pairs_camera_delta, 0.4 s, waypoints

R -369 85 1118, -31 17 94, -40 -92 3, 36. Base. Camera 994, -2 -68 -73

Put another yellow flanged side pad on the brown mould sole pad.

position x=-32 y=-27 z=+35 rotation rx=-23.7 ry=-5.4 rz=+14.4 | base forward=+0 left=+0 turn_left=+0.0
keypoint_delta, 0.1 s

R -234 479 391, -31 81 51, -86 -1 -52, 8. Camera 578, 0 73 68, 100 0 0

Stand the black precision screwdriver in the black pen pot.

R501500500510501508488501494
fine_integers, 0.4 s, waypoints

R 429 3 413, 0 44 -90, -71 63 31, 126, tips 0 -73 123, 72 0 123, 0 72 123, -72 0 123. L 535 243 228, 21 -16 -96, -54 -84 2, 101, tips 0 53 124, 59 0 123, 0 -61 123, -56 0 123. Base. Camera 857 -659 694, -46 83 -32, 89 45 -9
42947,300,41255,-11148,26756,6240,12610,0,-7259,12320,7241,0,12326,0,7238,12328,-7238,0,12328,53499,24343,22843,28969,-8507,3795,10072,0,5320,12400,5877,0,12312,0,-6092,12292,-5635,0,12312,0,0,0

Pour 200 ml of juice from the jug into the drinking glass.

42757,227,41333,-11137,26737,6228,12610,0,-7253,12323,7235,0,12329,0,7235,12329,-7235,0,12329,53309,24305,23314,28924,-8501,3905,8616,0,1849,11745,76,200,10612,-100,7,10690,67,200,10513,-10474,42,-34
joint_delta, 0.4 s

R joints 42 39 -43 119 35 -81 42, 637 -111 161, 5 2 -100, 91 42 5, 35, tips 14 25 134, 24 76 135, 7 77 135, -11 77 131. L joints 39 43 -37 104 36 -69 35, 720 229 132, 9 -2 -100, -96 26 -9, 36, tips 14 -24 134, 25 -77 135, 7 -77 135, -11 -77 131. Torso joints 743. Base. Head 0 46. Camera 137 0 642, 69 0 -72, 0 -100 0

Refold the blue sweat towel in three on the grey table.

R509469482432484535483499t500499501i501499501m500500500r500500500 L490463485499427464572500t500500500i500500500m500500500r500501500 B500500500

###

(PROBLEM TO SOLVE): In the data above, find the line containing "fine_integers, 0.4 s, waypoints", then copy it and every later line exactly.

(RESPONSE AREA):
fine_integers, 0.4 s, waypoints

R 429 3 413, 0 44 -90, -71 63 31, 126, tips 0 -73 123, 72 0 123, 0 72 123, -72 0 123. L 535 243 228, 21 -16 -96, -54 -84 2, 101, tips 0 53 124, 59 0 123, 0 -61 123, -56 0 123. Base. Camera 857 -659 694, -46 83 -32, 89 45 -9
42947,300,41255,-11148,26756,6240,12610,0,-7259,12320,7241,0,12326,0,7238,12328,-7238,0,12328,53499,24343,22843,28969,-8507,3795,10072,0,5320,12400,5877,0,12312,0,-6092,12292,-5635,0,12312,0,0,0

Pour 200 ml of juice from the jug into the drinking glass.

42757,227,41333,-11137,26737,6228,12610,0,-7253,12323,7235,0,12329,0,7235,12329,-7235,0,12329,53309,24305,23314,28924,-8501,3905,8616,0,1849,11745,76,200,10612,-100,7,10690,67,200,10513,-10474,42,-34
joint_delta, 0.4 s

R joints 42 39 -43 119 35 -81 42, 637 -111 161, 5 2 -100, 91 42 5, 35, tips 14 25 134, 24 76 135, 7 77 135, -11 77 131. L joints 39 43 -37 104 36 -69 35, 720 229 132, 9 -2 -100, -96 26 -9, 36, tips 14 -24 134, 25 -77 135, 7 -77 135, -11 -77 131. Torso joints 743. Base. Head 0 46. Camera 137 0 642, 69 0 -72, 0 -100 0

Refold the blue sweat towel in three on the grey table.

R509469482432484535483499t500499501i501499501m500500500r500500500 L490463485499427464572500t500500500i500500500m500500500r500501500 B500500500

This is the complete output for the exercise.